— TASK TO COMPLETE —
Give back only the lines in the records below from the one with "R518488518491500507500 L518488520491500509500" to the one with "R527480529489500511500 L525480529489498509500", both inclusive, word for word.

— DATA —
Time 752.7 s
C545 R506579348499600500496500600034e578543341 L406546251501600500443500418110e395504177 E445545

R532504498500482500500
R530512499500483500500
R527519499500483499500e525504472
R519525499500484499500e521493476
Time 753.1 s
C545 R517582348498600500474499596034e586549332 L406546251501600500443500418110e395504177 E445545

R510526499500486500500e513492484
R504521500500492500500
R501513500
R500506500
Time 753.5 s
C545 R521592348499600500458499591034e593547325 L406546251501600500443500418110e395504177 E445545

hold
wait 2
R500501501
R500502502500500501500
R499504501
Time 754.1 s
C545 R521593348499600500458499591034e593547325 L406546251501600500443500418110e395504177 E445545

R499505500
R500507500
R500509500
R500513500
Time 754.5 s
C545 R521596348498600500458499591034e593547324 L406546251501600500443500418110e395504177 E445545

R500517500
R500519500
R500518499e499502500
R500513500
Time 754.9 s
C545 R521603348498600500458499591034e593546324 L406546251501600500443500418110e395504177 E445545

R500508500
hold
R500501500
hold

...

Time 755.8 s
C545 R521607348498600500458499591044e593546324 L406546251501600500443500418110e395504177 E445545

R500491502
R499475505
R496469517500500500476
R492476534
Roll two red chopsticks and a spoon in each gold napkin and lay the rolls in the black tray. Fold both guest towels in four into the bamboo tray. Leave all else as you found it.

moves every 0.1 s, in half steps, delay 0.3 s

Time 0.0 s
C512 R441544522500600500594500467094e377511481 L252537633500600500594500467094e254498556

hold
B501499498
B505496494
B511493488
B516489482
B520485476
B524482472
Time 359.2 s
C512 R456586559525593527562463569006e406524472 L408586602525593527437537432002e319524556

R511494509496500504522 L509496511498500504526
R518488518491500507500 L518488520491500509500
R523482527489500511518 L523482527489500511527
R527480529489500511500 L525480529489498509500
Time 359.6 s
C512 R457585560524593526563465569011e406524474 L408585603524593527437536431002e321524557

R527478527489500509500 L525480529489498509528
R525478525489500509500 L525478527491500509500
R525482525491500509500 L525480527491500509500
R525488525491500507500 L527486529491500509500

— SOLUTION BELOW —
R518488518491500507500 L518488520491500509500
R523482527489500511518 L523482527489500511527
R527480529489500511500 L525480529489498509500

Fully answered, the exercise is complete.